Cash rules everything (Orwellian Composition)

Feb 19, 2009 10:26

Found I had once again overspent after just getting income tax return. Perhaps already on way to transformation, I am already spending 2 dollars for every one that I make. Glad I waited until this late in life to engage in this mentality. I thus ensured I at least made it to 25 without ending up in jail, dead, or with kids running around. Worried I will not be able to afford Tims this weekend. If I borrow to afford the boots will know I am surely on my way to transformation.

Startled last night as drove to pick up sister. Actually enjoyed beat and rhymes from Atlanta club Crunk styled song. While I fear I may eventually end up looking like Lil Jon, have decided chance I must take. Continuing steady diet of hip hop and have already noticed slippage in dialogue to thug mentality. Wondering if I should use form of speech at all times except for proffessional capacities. Also wondering if this is one way street. Is there no return, or must I lose self completely in this to succeed?
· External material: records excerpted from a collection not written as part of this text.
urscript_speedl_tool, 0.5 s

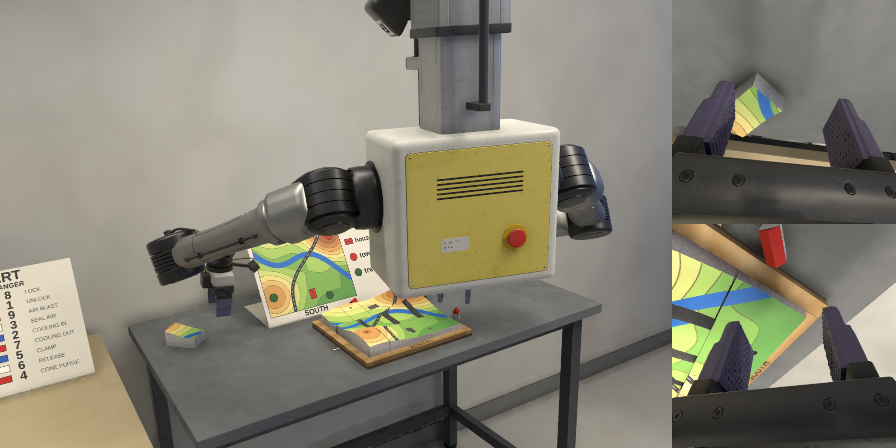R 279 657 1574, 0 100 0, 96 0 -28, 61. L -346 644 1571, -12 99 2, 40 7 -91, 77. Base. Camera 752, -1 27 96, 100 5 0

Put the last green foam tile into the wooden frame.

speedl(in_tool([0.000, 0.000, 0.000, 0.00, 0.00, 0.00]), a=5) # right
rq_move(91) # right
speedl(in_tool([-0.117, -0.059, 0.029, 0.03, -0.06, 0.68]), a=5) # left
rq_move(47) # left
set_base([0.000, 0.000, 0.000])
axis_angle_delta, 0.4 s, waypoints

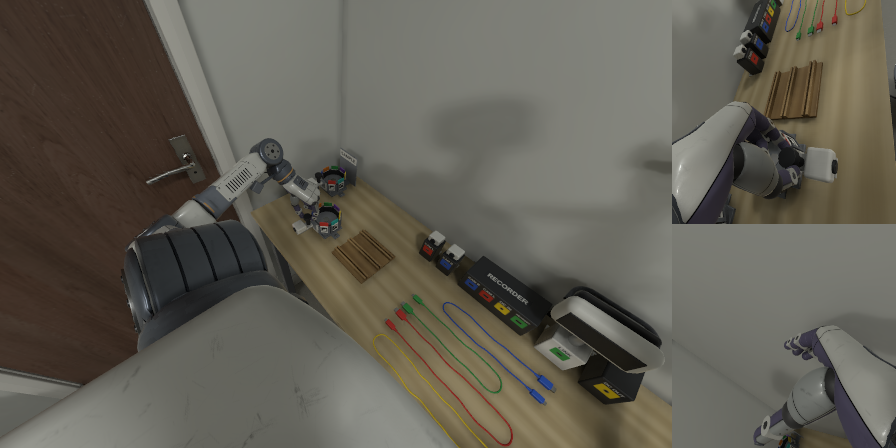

Finally have internet at the house again. Installed WoW and played for an hour, then power went out. Transformer for development blew. Found WoW to be much like tales of heroin addiction. Habit never completely kicked. It just sits, waiting for day that you'll come back to it. WoW waited. I came back.

Contemplated relation of Sabbath to this "Thugification". Will I reform to my former self? Should I? Will I erase progress?